All Governments Lie!: The Life And Times Of Rebel Journalist I.f. Stone

Journalists used to get their start at the age kids these days start delivering papers. Born in Philadelphia in 1907, left-wing reporter I.F. Stone came from this era, and in this overstuffed biography, Myra MacPherson tells his story. From his early days reporting at the Philadelphia Record , to the many years he spent as a correspondent at The Nation , Stone was a fabulous gumshoe who knew to always distrust politicians and governments. Impatient with mainstream publications, and having survived the demise of two start-ups, he began publishing his I.F. Stone’s Weekly in the ’50s, during the worst of the Red Scare. Stone eventually grew his publication to an impressive 70,000 copy circulation and used it like a bully pulpit—only facts, not rhetoric, were his strongest weapons. “His fans often said that they would read The New York Times on an issue, then read Stone, and recognize that Stone was providing more insights,” writes MacPherson. This book elegantly reminds us we could use him today, too.

Half Of A Yellow Sun

Set in the secessionist republic of Biafra in the ’60s, this powerful novel captures a nation’s swift plummet from great expectations to the privations of war. The narrator for this plunge is a 13-year-old houseboy, Ugwu, through whom Adichie conjures a diverse cast of characters. There’s Odenigbo, a well-to-do math professor, and Olanna, his London-educated mistress, and Kaienne, Olanna’s twin sister, who dates Richard, a British man who has come to Nigeria to write about Igbo art.

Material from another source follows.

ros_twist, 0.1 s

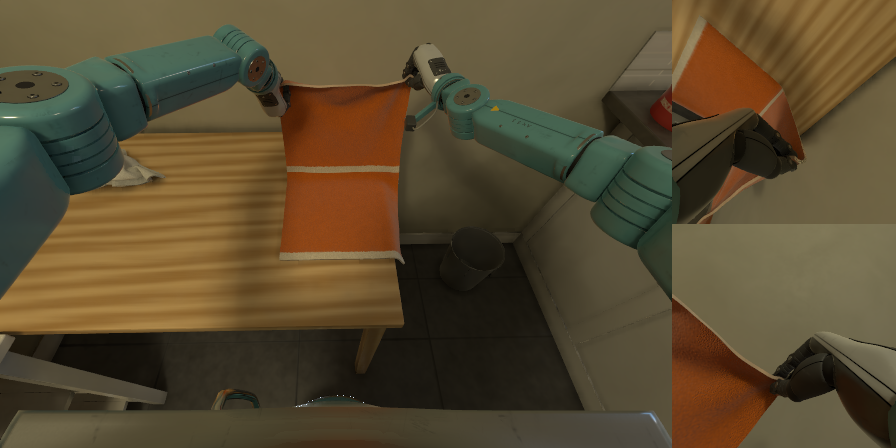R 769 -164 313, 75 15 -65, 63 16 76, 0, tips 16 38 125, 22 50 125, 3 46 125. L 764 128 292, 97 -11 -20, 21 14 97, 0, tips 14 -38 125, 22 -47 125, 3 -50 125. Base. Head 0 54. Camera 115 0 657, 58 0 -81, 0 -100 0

When war breaks out, their intertwined fates briefly collapse into one before taking varying turns for the worse. Olanna descends into poverty and near starvation while Ugwu is conscripted to war. Richard gives up on the book he intended to write. As the civil war rages, the world looks on, refusing to acknowledge either the new nation’s sovereignty or its privations.

Adichie, who was born in 1977, is too young to have lived through this tumultuous period, but she recreates it movingly here in language that is beautiful and precise, ever-watchful of overstating a loss of innocence that speaks for itself.